Cadillac’s recently-appointed brand chief Johan de Nysschen has made some controversial decisions in his short time with the American luxury automaker. The long-time auto exec comes from Infiniti, where he moved the brand’s headquarters and renamed their entire product lineup, much like he’s now done with Cadillac. One automotive industry expert, Keith Crain, already wrote an open letter decrying de Nysschen’s decisions, but he’s not the only one that has a bone to pick with the South African native.
Retail automotive industry expert Jim Ziegler has worked as a salesman, sales manager and trainer for 37 years and is well poised to speak on the Cadillac situation. He wrecently wrote an editorial published by Ward’s Automotive expressing his concern that de Nysschen plans to “disenfranchise many of its dealers.”
Ziegler says Cadillac’s attempted revival in the late-1990s to 2005 made it exciting and edgy, helping it to capture a younger demographic. However now he believes the company “has lost its energy and its unique identity as market share continues to drip away,” and foreign luxury brands like Mercedes-Benz, Lexus and BMW dominate in sales.
GM’s strategy now, in Ziegler’s words, is to “build a flagship sedan to compete with BMW and Mercedes. Then (GM’s) going to hire South African marketing genius Johan de Nysschen and give him a lot of power.” A similar plan worked for Audi, which under de Nysschen’s leadership experienced a jump in U.S. sales of 60,000 units in three years, but Ziegler thinks it also entails cutting the number of dealers.

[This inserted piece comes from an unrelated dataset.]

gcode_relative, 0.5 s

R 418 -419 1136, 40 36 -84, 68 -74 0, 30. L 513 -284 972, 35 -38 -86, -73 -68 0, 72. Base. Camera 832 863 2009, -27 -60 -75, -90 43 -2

“The strategy is clear. Isolate the brand headquarters. Move it away from the corporate culture of the parent company, then reduce the number of dealers, create scarcity of product by cutting production, which ultimately allows the brand to increase transaction prices,” he wrote.

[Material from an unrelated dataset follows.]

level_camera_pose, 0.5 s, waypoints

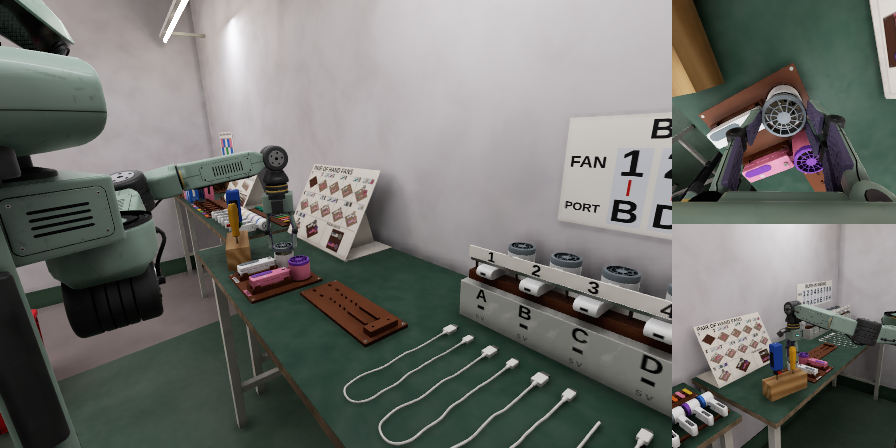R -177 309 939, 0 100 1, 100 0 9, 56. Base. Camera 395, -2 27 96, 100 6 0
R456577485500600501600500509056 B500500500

Like in Crain’s op-ed on the Cadillac situation, Ziegler disagrees with de Nysschen’s new naming convention for Cadillac. He says American cars “have names and brand identities, not numbers and letters,” like German cars. The naming convention appeals better to younger buyers and translates better in foreign markets, but this chasing of a younger demographic will “destroy the owner base,” according to Ziegler.
Time will tell if Crain and Ziegler’s assumptions about Cadillac are right. We can’t predict what will happen better than anyone else, but we have trouble faulting Cadillac for wanting to chase a younger customer base. We also have trouble blaming de Nysschen for coming in and implementing change, after all, that’s why he was hired in the first place.